If you are pregnant, no backing out now 😉 , if you have a baby/kids then welcome, the only criteria of my parent club is to be supportive, no judgement here please. I hope you have some gin in your mug, how else are we supposed to cope with parenthood?

 

1. Trust your instincts

No one and I mean NO ONE  knows your baby more than you do! If you have any concerns you should never doubt yourself.

2. Embrace the mess

The sooner embrace the mess, the less stressed we will be, there is pressure on us to have a spotless house, to be on top of our mountains of washing and cook all these very nutritious baby led weaning snacks, that will end up on the floor. But the most important thing is our kids and our happiness, if cleaning relaxes you, then crack on but if you feel stressed, just don’t bother 🙂 Maybe ask family and friends to group together and pay for a cleaner for a few months, instead of those cute little boots,  (THAT BABIES DO NOT NEED) and outfits that they will shit all over and grow out of super fast!

I truly believe we will not look back and be proud of always having a clean house, we will be proud of all the memories we create with our families. Come on, let the house look like a shit hole lol

3. Friends

We need supportive friends with kids. We all know we were perfect parents until we had kids, so don’t take any advice from someone that doesn’t have kids! Ideally make friends with someone with the same age baby/toddler as you, they are going through the same shit at the same time and it feels less isolating knowing and talking it out with friends. If anyone tells you that they have the perfect baby, or they are a perfect parent and partner then they are lying!!!! this shit is hard and it’s impossible to be perfect. We are all winging it, losing our shit and battling mountains of washing.

My friends are what get me through it all, they can relate to the endless breastfeeding, sleep deprivation, and all the emotions.

And we don’t need friends that say “just wait”, we don’t need to feel dismissed when we are having a shit time thanks.
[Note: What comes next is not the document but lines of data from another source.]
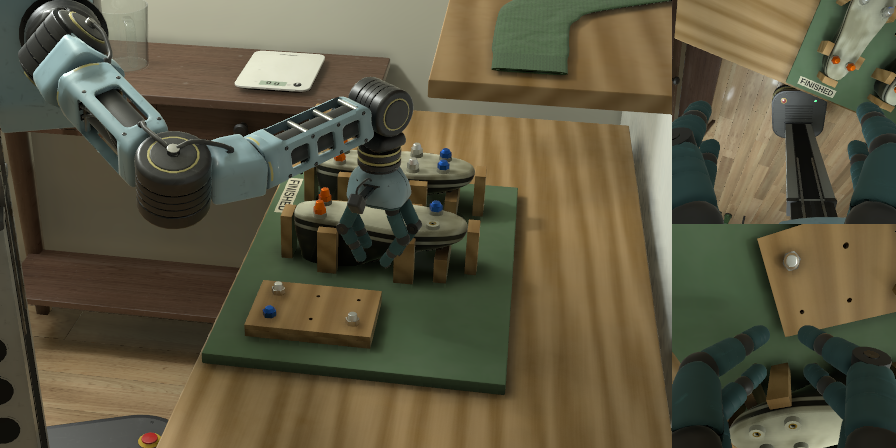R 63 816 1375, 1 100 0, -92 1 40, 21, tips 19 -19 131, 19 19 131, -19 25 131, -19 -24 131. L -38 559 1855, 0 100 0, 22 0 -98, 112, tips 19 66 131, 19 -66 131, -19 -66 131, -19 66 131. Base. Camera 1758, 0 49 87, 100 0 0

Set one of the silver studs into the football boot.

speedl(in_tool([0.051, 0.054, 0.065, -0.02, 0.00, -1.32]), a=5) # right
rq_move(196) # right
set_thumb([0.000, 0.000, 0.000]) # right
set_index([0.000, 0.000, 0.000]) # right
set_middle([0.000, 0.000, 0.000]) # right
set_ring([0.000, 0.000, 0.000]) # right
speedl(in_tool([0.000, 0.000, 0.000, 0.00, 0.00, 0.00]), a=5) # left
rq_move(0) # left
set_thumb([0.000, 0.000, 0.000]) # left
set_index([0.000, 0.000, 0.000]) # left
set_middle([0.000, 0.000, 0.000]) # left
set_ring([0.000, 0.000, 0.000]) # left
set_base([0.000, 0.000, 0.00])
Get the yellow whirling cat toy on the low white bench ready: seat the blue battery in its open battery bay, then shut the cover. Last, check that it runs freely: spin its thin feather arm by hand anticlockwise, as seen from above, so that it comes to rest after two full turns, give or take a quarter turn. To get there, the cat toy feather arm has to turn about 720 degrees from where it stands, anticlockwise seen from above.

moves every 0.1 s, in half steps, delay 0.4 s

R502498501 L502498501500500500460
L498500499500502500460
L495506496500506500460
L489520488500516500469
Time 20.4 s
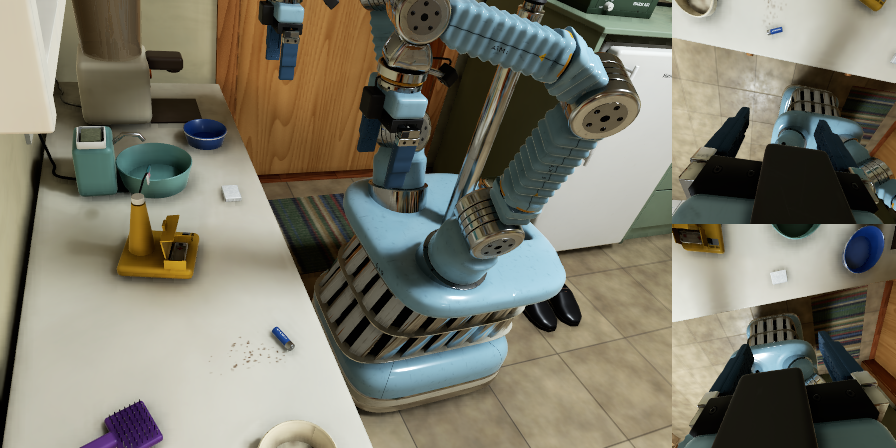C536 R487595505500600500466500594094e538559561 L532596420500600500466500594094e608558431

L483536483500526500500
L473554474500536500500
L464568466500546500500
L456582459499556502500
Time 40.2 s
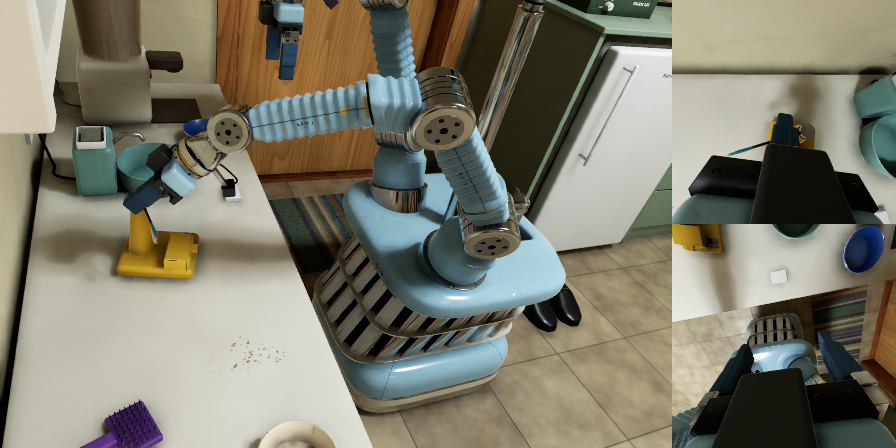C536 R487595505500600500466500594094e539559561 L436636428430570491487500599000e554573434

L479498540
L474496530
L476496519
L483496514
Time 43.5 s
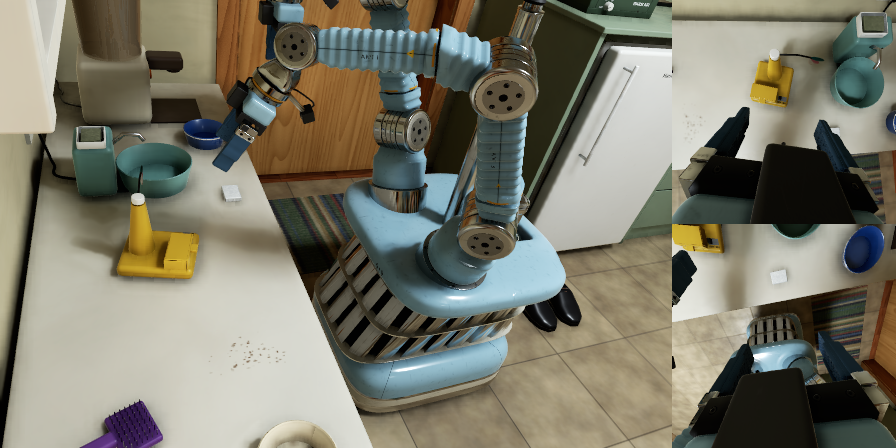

Peanut is a great place to find some parenting buddies.

4. Unfollow mum influencers

Only if they make you feel shit about yourself. Some are really empowering, supportive and talk about their struggles.

5. If it’s working keep doing it

There is so much pressure about what we “should” be doing, but at the end of the day, if whatever you are doing is working keep doing it. Remember if something isn’t an issue for you, then it’s not an issue.
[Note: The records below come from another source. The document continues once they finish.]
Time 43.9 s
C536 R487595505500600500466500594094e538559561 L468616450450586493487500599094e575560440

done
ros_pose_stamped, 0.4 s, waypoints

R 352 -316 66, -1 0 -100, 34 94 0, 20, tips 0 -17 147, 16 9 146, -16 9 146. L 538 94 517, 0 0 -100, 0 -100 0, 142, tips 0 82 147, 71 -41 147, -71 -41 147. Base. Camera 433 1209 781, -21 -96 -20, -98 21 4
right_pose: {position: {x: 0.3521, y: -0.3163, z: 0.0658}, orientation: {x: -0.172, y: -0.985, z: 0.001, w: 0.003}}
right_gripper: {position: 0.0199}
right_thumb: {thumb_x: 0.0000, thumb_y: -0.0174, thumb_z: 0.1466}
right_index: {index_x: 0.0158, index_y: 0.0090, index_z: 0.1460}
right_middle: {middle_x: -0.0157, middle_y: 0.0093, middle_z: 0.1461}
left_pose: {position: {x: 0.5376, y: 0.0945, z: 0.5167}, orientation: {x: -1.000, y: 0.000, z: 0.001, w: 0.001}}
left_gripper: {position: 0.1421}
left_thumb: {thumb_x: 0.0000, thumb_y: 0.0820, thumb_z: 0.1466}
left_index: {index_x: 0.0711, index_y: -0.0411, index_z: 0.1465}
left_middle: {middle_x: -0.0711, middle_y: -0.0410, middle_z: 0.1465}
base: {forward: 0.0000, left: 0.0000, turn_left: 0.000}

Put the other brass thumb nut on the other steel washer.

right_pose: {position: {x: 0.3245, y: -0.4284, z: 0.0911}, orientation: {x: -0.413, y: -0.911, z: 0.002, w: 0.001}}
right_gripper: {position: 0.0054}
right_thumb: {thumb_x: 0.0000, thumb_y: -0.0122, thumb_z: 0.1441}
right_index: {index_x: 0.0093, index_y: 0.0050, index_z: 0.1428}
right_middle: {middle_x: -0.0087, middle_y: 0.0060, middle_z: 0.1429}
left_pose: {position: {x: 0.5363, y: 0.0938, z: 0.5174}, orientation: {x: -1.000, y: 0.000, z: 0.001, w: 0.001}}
Feed to sleep, rock, cuddle, contact nap, co sleep, use a dummy, combination feed, formula feed, we are all different and our babies are all different, just do what works for you. You are not making a rod for your own back and you are not creating bad habits, you are supporting your children the way they need to be supported. (we do not need to train them to be independent)

6. You can’t over love your children

We will never regret cuddling our babies/children, it’s biologically good for them and us, when we cuddle our children we produce a hormone call oxytocin, the love hormone, this helps with bonding and makes our children feel loved and secure . With babies, it can be so exhausting when they never want to be put down, (4th Trimester) but this is so normal and is inbuilt in them from our cave man days, babies that were constantly in ours arms were not eaten by sabre tooth tigers.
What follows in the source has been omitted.